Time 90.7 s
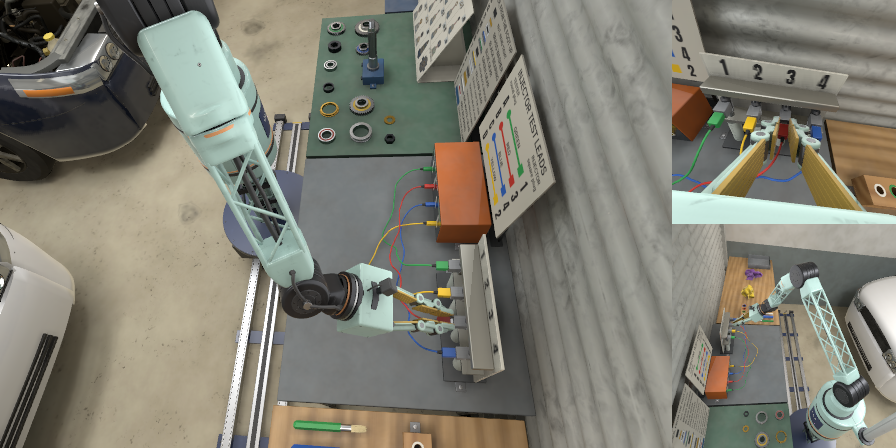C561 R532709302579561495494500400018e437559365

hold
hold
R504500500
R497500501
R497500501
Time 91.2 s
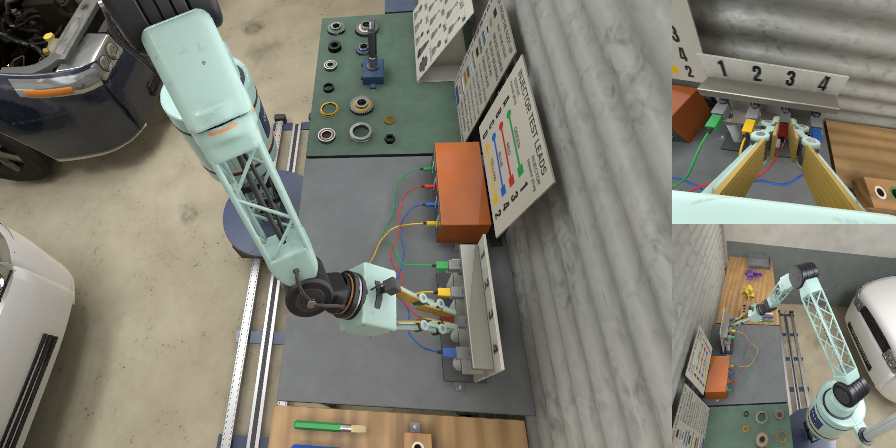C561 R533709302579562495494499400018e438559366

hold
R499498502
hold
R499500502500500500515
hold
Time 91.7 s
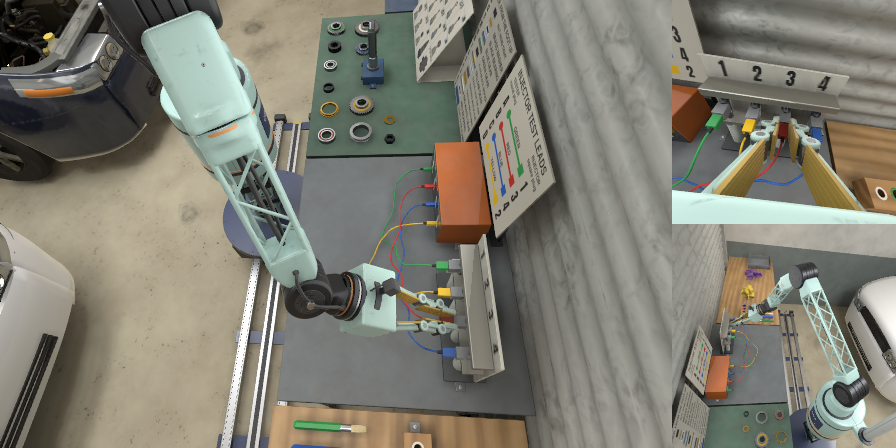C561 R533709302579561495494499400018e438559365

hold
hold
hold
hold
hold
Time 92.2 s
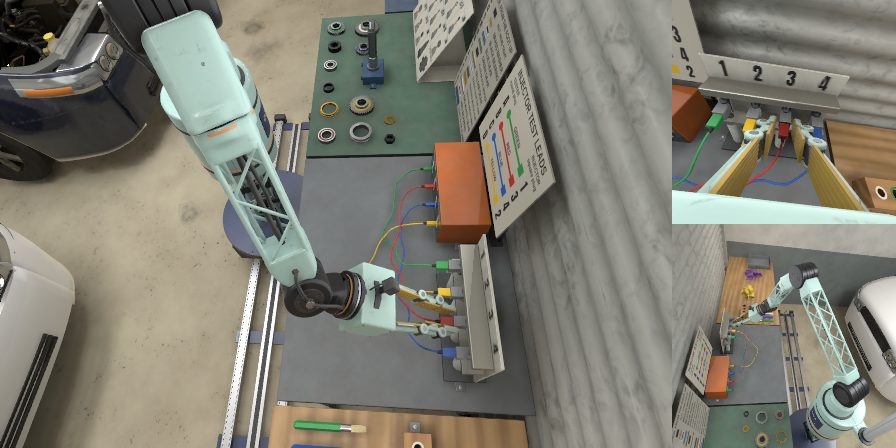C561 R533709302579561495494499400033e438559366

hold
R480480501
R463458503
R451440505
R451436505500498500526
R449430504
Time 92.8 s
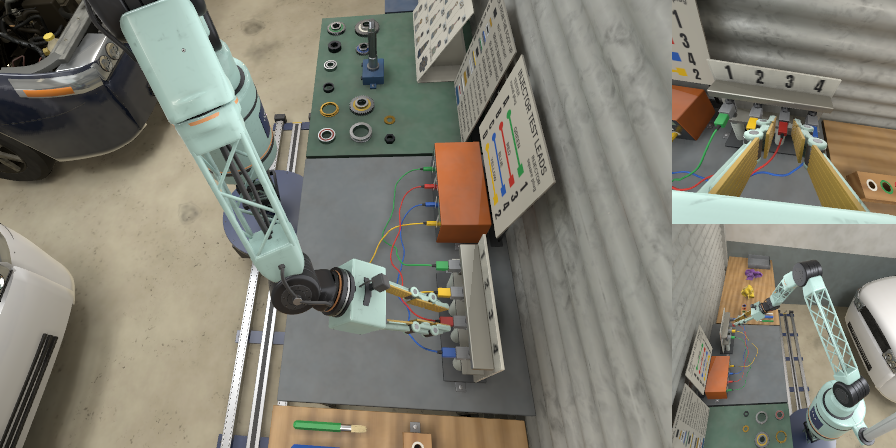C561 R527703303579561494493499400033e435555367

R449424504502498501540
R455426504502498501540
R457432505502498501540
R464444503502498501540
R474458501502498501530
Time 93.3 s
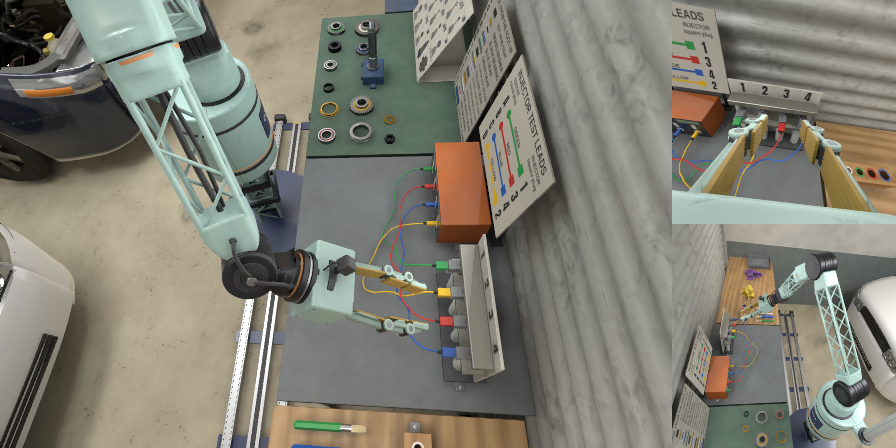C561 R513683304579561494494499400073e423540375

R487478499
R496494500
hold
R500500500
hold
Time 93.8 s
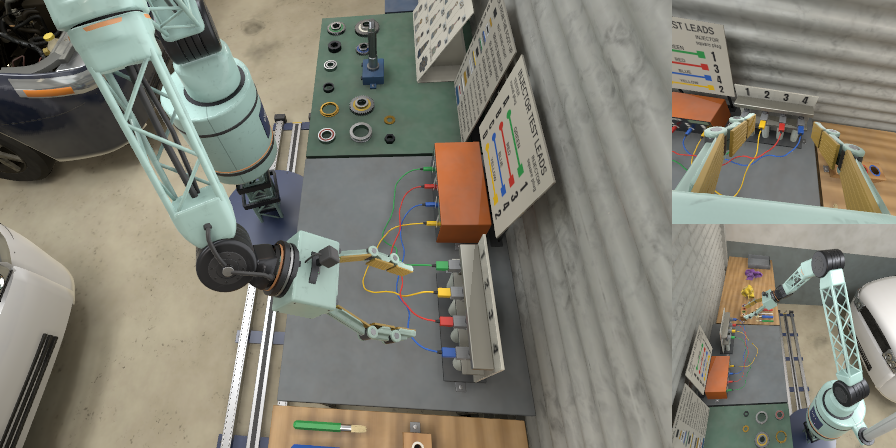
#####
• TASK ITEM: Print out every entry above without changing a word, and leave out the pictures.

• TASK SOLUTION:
Time 90.7 s
C561 R532709302579561495494500400018e437559365

hold
hold
R504500500
R497500501
R497500501
Time 91.2 s
C561 R533709302579562495494499400018e438559366

hold
R499498502
hold
R499500502500500500515
hold
Time 91.7 s
C561 R533709302579561495494499400018e438559365

hold
hold
hold
hold
hold
Time 92.2 s
C561 R533709302579561495494499400033e438559366

hold
R480480501
R463458503
R451440505
R451436505500498500526
R449430504
Time 92.8 s
C561 R527703303579561494493499400033e435555367

R449424504502498501540
R455426504502498501540
R457432505502498501540
R464444503502498501540
R474458501502498501530
Time 93.3 s
C561 R513683304579561494494499400073e423540375

R487478499
R496494500
hold
R500500500
hold
Time 93.8 s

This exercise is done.